Sooo i definitely have a major burn on my chin from kenny's ...stubble from making out for hours while coked up. Pure class.
I'm gonna write a book, Things that go bump in the night: The story of Katelyn. Chapter one, my roommate is a dumb whore.
What's your middle initial? I need it for the census. I put us down as "unmarried partners."
Oh my god... you're gay. Ps, its A.
No no. According to the 2010 US Census, we're gay.
You tried to get the stranger on the sea bus to give you a bite of his chicken sub by repeating over and over "im in a girl band"
I think he may have overheard our "how much coke would you fuck me for" conversation last night...
He caught a squirrel with his bare hands twice. Where do you find these people?
We decided we needed a drinks fridge in our bathroom.
But mostly the blowjob in the airport bathroom was what I was laughing at.
Okay I know I said I was going to quit drinking for a while but apparently pumpkin pie flavored vodka is a thing and I will not rest until I have some.
You know what it feels like?

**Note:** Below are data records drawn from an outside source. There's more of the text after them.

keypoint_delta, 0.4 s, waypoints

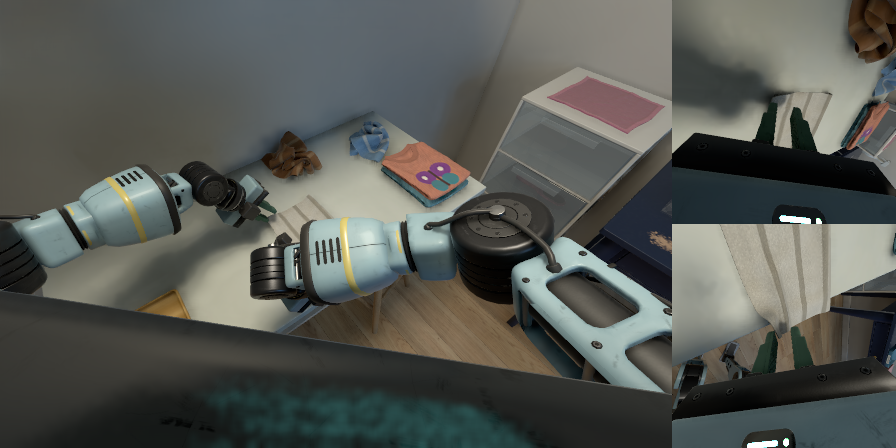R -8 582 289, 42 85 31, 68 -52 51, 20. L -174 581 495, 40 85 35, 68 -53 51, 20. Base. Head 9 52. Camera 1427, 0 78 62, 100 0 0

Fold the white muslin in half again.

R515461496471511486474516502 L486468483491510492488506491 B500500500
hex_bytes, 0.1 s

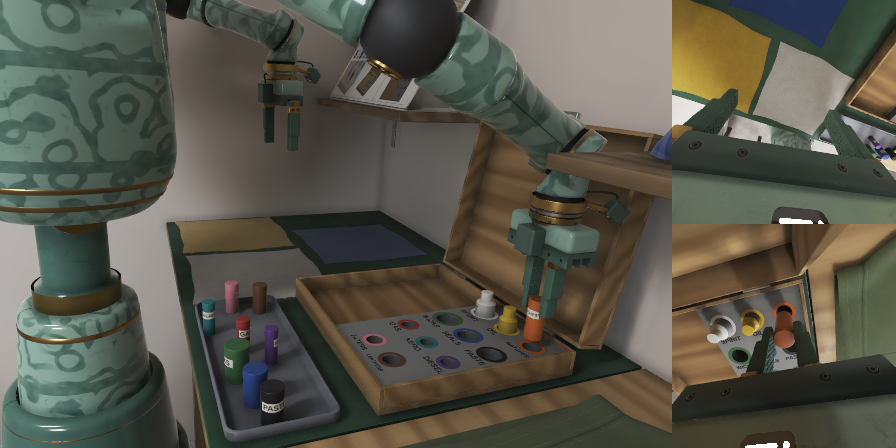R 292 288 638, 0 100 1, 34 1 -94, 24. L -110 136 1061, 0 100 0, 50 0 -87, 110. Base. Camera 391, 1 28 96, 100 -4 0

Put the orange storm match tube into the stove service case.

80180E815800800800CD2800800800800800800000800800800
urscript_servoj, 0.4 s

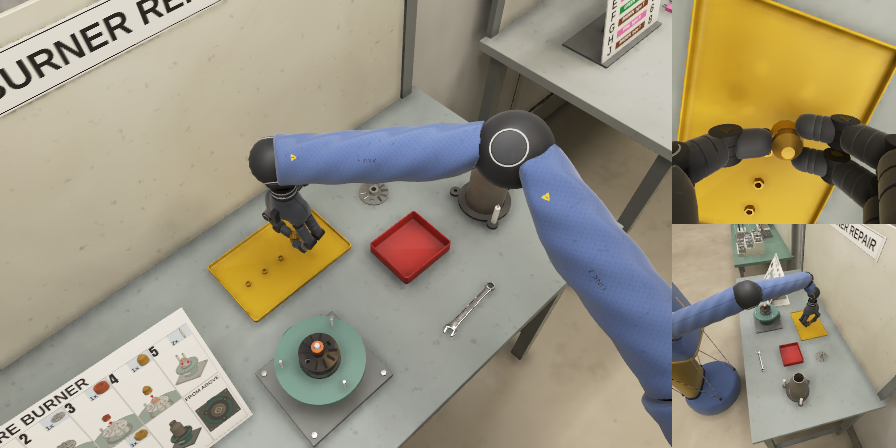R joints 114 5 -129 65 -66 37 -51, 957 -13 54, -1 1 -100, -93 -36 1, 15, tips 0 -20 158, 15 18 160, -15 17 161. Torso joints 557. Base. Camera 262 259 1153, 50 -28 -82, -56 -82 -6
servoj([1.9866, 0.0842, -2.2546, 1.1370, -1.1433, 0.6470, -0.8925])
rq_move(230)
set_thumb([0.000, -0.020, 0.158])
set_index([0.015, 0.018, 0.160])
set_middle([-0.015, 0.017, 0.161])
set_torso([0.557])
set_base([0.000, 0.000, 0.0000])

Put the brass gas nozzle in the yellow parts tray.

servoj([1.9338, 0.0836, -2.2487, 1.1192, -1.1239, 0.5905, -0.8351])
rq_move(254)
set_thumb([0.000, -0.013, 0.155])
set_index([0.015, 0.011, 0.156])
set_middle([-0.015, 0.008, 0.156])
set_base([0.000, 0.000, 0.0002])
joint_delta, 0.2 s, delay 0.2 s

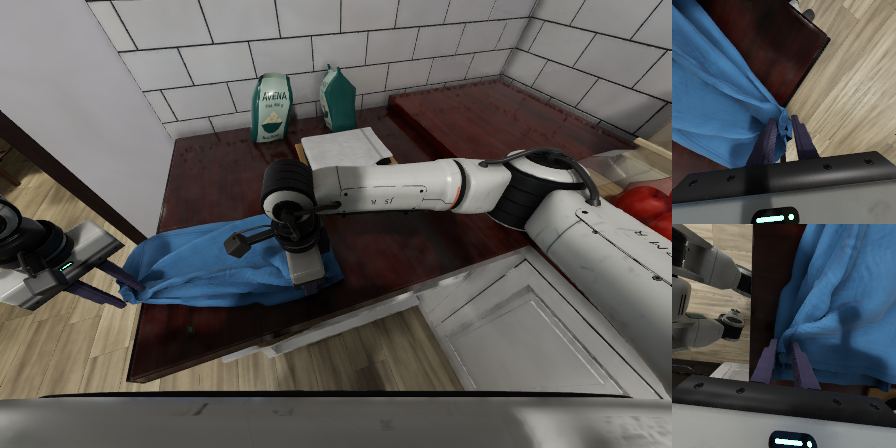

It feels like I'm in that prison from the dark knight rises. That's what being a virgin in college feels like.
The worst that could happen is you end up with a black eye and I get laid.. I'm okay with my end of that bargain.
I've been randomly kik messaging bearded men I find on Instagram while sitting unshowered in my underpants. I'm like the girl version of a creepy uncle.
Just bought condoms with a walmart gift card. Thanks grandma.
This is an alert from the drunk police: you have reached the point of no return. Text messages past this point are illegible.
I either have a problem or a really good solution... I just ordered my homecoming dress off of a website that sells forplay outfits.